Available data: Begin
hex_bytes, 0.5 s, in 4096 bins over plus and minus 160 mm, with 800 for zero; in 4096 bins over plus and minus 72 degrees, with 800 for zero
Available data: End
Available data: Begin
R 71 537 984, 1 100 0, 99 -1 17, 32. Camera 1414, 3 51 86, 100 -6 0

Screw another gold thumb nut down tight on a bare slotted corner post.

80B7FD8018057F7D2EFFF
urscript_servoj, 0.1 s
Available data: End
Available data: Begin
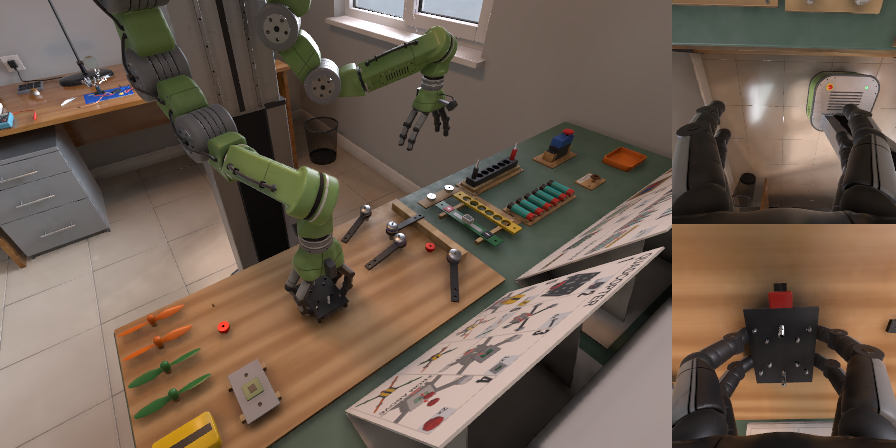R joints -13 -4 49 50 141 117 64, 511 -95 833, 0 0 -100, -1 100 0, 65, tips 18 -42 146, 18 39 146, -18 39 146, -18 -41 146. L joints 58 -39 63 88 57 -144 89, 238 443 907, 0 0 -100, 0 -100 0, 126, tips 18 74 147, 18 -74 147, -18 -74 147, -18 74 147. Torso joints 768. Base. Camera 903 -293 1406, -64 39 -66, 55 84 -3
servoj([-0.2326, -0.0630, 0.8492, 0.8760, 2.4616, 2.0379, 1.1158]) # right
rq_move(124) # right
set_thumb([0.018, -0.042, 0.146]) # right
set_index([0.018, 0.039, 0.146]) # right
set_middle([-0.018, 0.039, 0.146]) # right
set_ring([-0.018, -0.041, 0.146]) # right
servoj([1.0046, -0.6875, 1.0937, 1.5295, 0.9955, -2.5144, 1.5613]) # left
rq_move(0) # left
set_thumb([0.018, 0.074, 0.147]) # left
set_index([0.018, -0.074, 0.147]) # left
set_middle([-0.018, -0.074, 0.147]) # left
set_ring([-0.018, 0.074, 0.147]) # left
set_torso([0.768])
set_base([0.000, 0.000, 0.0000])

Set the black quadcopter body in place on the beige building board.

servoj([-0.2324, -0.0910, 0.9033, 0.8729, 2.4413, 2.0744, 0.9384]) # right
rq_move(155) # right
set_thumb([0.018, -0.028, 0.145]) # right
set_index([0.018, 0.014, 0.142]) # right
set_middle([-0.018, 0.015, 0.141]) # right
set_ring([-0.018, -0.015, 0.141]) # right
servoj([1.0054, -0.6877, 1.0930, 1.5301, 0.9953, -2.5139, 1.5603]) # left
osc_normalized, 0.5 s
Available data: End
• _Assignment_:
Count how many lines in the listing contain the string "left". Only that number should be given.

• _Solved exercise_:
7